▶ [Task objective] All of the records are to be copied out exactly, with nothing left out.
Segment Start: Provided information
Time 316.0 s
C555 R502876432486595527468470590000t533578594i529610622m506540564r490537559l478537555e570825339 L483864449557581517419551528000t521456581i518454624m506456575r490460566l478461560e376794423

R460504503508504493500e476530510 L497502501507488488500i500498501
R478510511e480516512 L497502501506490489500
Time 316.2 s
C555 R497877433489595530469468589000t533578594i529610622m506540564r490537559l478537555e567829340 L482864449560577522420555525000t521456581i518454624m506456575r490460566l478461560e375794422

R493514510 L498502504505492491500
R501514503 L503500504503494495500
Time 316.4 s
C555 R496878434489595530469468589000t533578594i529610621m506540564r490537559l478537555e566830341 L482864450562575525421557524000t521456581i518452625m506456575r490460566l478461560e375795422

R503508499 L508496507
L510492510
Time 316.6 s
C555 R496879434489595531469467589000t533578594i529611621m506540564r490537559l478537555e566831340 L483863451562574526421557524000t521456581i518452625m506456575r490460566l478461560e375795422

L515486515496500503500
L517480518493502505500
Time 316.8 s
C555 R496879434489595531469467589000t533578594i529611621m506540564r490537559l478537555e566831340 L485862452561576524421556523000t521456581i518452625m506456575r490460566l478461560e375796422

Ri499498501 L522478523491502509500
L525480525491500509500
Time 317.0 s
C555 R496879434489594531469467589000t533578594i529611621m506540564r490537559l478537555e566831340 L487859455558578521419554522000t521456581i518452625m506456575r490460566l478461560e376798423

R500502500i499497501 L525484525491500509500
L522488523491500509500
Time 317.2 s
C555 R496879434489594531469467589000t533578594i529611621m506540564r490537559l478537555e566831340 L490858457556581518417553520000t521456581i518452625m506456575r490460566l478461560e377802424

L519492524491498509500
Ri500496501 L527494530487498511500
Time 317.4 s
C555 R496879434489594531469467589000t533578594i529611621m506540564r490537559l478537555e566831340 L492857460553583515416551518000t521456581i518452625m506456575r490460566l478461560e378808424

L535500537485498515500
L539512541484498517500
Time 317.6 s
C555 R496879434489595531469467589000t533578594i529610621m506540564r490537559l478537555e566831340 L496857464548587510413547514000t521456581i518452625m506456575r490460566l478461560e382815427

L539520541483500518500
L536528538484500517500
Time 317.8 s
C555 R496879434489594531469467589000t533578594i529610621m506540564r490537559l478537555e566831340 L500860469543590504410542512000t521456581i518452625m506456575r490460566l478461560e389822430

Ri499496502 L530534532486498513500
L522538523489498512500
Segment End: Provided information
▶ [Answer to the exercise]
Time 316.0 s
C555 R502876432486595527468470590000t533578594i529610622m506540564r490537559l478537555e570825339 L483864449557581517419551528000t521456581i518454624m506456575r490460566l478461560e376794423

R460504503508504493500e476530510 L497502501507488488500i500498501
R478510511e480516512 L497502501506490489500
Time 316.2 s
C555 R497877433489595530469468589000t533578594i529610622m506540564r490537559l478537555e567829340 L482864449560577522420555525000t521456581i518454624m506456575r490460566l478461560e375794422

R493514510 L498502504505492491500
R501514503 L503500504503494495500
Time 316.4 s
C555 R496878434489595530469468589000t533578594i529610621m506540564r490537559l478537555e566830341 L482864450562575525421557524000t521456581i518452625m506456575r490460566l478461560e375795422

R503508499 L508496507
L510492510
Time 316.6 s
C555 R496879434489595531469467589000t533578594i529611621m506540564r490537559l478537555e566831340 L483863451562574526421557524000t521456581i518452625m506456575r490460566l478461560e375795422

L515486515496500503500
L517480518493502505500
Time 316.8 s
C555 R496879434489595531469467589000t533578594i529611621m506540564r490537559l478537555e566831340 L485862452561576524421556523000t521456581i518452625m506456575r490460566l478461560e375796422

Ri499498501 L522478523491502509500
L525480525491500509500
Time 317.0 s
C555 R496879434489594531469467589000t533578594i529611621m506540564r490537559l478537555e566831340 L487859455558578521419554522000t521456581i518452625m506456575r490460566l478461560e376798423

R500502500i499497501 L525484525491500509500
L522488523491500509500
Time 317.2 s
C555 R496879434489594531469467589000t533578594i529611621m506540564r490537559l478537555e566831340 L490858457556581518417553520000t521456581i518452625m506456575r490460566l478461560e377802424

L519492524491498509500
Ri500496501 L527494530487498511500
Time 317.4 s
C555 R496879434489594531469467589000t533578594i529611621m506540564r490537559l478537555e566831340 L492857460553583515416551518000t521456581i518452625m506456575r490460566l478461560e378808424

L535500537485498515500
L539512541484498517500
Time 317.6 s
C555 R496879434489595531469467589000t533578594i529610621m506540564r490537559l478537555e566831340 L496857464548587510413547514000t521456581i518452625m506456575r490460566l478461560e382815427

L539520541483500518500
L536528538484500517500
Time 317.8 s
C555 R496879434489594531469467589000t533578594i529610621m506540564r490537559l478537555e566831340 L500860469543590504410542512000t521456581i518452625m506456575r490460566l478461560e389822430

Ri499496502 L530534532486498513500
L522538523489498512500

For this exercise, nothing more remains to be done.